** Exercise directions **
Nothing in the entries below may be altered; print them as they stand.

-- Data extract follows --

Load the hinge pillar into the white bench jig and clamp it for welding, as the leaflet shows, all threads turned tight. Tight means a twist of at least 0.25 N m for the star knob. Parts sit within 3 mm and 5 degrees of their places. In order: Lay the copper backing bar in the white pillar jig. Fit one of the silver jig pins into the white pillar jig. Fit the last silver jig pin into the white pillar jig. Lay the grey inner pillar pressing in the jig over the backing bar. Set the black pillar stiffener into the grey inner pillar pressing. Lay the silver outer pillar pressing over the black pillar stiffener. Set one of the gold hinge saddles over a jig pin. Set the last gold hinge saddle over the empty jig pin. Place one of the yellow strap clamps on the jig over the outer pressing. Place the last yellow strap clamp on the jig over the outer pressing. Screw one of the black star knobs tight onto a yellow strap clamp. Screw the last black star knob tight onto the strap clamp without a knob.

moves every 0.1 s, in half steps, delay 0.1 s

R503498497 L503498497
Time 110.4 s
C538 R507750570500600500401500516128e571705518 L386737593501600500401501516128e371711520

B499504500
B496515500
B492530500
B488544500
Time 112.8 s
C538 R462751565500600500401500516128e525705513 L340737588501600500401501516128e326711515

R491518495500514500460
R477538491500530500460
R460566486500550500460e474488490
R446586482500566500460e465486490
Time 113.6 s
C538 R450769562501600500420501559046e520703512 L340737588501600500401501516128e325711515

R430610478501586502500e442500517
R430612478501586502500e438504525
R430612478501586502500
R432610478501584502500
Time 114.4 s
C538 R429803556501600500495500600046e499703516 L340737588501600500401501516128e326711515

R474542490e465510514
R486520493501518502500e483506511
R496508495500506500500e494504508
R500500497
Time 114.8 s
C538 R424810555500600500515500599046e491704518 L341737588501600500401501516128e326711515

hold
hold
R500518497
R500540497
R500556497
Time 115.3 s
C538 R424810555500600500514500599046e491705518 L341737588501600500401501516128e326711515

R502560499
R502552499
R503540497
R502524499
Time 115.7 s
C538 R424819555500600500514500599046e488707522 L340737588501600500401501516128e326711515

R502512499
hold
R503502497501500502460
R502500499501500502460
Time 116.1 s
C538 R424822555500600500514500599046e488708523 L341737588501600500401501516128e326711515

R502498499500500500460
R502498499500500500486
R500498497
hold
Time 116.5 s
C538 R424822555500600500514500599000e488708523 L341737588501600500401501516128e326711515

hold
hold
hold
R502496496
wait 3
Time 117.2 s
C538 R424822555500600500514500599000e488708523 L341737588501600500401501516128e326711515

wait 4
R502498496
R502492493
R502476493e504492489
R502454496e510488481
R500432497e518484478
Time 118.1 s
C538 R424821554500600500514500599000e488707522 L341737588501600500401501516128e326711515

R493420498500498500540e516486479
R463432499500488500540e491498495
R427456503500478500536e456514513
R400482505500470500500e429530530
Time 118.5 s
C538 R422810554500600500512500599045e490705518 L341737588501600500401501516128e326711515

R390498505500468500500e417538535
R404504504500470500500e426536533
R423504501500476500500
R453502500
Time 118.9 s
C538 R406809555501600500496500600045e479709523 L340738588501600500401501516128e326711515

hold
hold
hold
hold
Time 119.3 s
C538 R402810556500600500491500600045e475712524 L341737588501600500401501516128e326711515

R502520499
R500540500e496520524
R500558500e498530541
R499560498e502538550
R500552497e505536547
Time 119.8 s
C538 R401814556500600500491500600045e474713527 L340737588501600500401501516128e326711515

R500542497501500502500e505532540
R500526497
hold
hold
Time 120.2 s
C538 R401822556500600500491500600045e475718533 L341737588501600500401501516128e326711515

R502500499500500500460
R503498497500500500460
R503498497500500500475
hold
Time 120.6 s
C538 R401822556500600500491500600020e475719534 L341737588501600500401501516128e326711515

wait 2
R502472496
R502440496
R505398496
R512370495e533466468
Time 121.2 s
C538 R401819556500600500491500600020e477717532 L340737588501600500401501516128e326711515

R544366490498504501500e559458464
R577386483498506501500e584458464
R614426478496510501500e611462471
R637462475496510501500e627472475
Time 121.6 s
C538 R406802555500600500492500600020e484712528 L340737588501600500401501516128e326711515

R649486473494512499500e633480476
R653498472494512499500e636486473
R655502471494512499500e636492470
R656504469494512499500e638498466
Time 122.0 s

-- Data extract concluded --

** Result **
Load the hinge pillar into the white bench jig and clamp it for welding, as the leaflet shows, all threads turned tight. Tight means a twist of at least 0.25 N m for the star knob. Parts sit within 3 mm and 5 degrees of their places. In order: Lay the copper backing bar in the white pillar jig. Fit one of the silver jig pins into the white pillar jig. Fit the last silver jig pin into the white pillar jig. Lay the grey inner pillar pressing in the jig over the backing bar. Set the black pillar stiffener into the grey inner pillar pressing. Lay the silver outer pillar pressing over the black pillar stiffener. Set one of the gold hinge saddles over a jig pin. Set the last gold hinge saddle over the empty jig pin. Place one of the yellow strap clamps on the jig over the outer pressing. Place the last yellow strap clamp on the jig over the outer pressing. Screw one of the black star knobs tight onto a yellow strap clamp. Screw the last black star knob tight onto the strap clamp without a knob.

moves every 0.1 s, in half steps, delay 0.1 s

R503498497 L503498497
Time 110.4 s
C538 R507750570500600500401500516128e571705518 L386737593501600500401501516128e371711520

B499504500
B496515500
B492530500
B488544500
Time 112.8 s
C538 R462751565500600500401500516128e525705513 L340737588501600500401501516128e326711515

R491518495500514500460
R477538491500530500460
R460566486500550500460e474488490
R446586482500566500460e465486490
Time 113.6 s
C538 R450769562501600500420501559046e520703512 L340737588501600500401501516128e325711515

R430610478501586502500e442500517
R430612478501586502500e438504525
R430612478501586502500
R432610478501584502500
Time 114.4 s
C538 R429803556501600500495500600046e499703516 L340737588501600500401501516128e326711515

R474542490e465510514
R486520493501518502500e483506511
R496508495500506500500e494504508
R500500497
Time 114.8 s
C538 R424810555500600500515500599046e491704518 L341737588501600500401501516128e326711515

hold
hold
R500518497
R500540497
R500556497
Time 115.3 s
C538 R424810555500600500514500599046e491705518 L341737588501600500401501516128e326711515

R502560499
R502552499
R503540497
R502524499
Time 115.7 s
C538 R424819555500600500514500599046e488707522 L340737588501600500401501516128e326711515

R502512499
hold
R503502497501500502460
R502500499501500502460
Time 116.1 s
C538 R424822555500600500514500599046e488708523 L341737588501600500401501516128e326711515

R502498499500500500460
R502498499500500500486
R500498497
hold
Time 116.5 s
C538 R424822555500600500514500599000e488708523 L341737588501600500401501516128e326711515

hold
hold
hold
R502496496
wait 3
Time 117.2 s
C538 R424822555500600500514500599000e488708523 L341737588501600500401501516128e326711515

wait 4
R502498496
R502492493
R502476493e504492489
R502454496e510488481
R500432497e518484478
Time 118.1 s
C538 R424821554500600500514500599000e488707522 L341737588501600500401501516128e326711515

R493420498500498500540e516486479
R463432499500488500540e491498495
R427456503500478500536e456514513
R400482505500470500500e429530530
Time 118.5 s
C538 R422810554500600500512500599045e490705518 L341737588501600500401501516128e326711515

R390498505500468500500e417538535
R404504504500470500500e426536533
R423504501500476500500
R453502500
Time 118.9 s
C538 R406809555501600500496500600045e479709523 L340738588501600500401501516128e326711515

hold
hold
hold
hold
Time 119.3 s
C538 R402810556500600500491500600045e475712524 L341737588501600500401501516128e326711515

R502520499
R500540500e496520524
R500558500e498530541
R499560498e502538550
R500552497e505536547
Time 119.8 s
C538 R401814556500600500491500600045e474713527 L340737588501600500401501516128e326711515

R500542497501500502500e505532540
R500526497
hold
hold
Time 120.2 s
C538 R401822556500600500491500600045e475718533 L341737588501600500401501516128e326711515

R502500499500500500460
R503498497500500500460
R503498497500500500475
hold
Time 120.6 s
C538 R401822556500600500491500600020e475719534 L341737588501600500401501516128e326711515

wait 2
R502472496
R502440496
R505398496
R512370495e533466468
Time 121.2 s
C538 R401819556500600500491500600020e477717532 L340737588501600500401501516128e326711515

R544366490498504501500e559458464
R577386483498506501500e584458464
R614426478496510501500e611462471
R637462475496510501500e627472475
Time 121.6 s
C538 R406802555500600500492500600020e484712528 L340737588501600500401501516128e326711515

R649486473494512499500e633480476
R653498472494512499500e636486473
R655502471494512499500e636492470
R656504469494512499500e638498466
Time 122.0 s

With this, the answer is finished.